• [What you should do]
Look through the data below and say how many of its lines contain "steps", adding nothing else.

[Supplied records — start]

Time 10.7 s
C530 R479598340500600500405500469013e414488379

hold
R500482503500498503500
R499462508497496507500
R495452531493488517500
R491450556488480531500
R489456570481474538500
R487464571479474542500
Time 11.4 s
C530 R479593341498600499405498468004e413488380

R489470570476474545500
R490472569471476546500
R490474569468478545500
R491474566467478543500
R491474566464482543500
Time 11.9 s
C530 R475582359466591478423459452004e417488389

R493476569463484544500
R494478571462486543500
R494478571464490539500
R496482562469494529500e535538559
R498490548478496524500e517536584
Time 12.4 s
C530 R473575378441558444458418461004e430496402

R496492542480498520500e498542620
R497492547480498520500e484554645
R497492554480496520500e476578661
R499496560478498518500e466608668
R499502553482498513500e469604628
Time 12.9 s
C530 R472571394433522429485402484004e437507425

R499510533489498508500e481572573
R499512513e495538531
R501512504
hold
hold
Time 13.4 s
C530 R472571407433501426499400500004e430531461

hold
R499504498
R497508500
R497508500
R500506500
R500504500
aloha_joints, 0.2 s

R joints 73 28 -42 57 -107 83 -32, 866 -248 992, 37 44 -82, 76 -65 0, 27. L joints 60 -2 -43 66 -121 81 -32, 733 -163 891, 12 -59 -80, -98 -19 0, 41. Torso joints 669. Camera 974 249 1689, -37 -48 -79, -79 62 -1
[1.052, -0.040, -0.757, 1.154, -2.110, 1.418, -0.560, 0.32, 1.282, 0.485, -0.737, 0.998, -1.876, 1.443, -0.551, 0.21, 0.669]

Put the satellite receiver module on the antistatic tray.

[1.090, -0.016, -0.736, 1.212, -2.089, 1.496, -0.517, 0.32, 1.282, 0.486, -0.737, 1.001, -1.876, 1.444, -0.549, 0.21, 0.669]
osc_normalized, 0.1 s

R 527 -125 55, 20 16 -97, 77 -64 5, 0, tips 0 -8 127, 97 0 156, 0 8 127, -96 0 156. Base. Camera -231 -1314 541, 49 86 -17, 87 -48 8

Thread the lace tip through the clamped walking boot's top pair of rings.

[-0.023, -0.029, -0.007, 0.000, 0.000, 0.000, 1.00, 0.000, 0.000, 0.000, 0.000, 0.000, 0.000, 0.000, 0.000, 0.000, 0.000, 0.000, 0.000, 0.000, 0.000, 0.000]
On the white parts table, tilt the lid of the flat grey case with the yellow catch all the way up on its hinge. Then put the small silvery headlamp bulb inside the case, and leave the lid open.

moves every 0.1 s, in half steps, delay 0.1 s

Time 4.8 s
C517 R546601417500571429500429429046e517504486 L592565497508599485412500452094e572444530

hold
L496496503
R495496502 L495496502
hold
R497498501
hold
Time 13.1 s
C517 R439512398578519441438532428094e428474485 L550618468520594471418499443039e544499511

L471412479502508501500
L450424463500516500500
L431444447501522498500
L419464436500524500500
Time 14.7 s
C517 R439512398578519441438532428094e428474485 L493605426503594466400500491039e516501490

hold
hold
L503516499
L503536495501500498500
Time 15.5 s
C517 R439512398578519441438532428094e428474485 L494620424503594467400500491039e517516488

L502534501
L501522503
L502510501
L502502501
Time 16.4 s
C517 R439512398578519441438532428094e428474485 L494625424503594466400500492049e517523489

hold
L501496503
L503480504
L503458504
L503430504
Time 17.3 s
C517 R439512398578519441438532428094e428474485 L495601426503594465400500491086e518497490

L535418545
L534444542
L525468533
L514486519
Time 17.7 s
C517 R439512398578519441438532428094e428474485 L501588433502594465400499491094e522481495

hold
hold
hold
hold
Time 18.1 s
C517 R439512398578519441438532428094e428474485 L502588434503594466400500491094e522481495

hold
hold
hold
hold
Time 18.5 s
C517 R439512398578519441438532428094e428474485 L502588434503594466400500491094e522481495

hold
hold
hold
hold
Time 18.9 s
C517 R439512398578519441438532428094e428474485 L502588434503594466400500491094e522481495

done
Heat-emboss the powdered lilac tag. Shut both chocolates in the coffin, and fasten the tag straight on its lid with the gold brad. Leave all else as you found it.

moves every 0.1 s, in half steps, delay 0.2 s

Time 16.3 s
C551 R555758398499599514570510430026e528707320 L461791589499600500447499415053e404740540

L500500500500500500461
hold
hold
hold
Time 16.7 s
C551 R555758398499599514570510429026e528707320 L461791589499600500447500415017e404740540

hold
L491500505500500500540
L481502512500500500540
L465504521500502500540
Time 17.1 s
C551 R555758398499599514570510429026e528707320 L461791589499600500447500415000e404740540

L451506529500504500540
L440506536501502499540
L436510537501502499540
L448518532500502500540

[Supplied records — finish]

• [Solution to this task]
2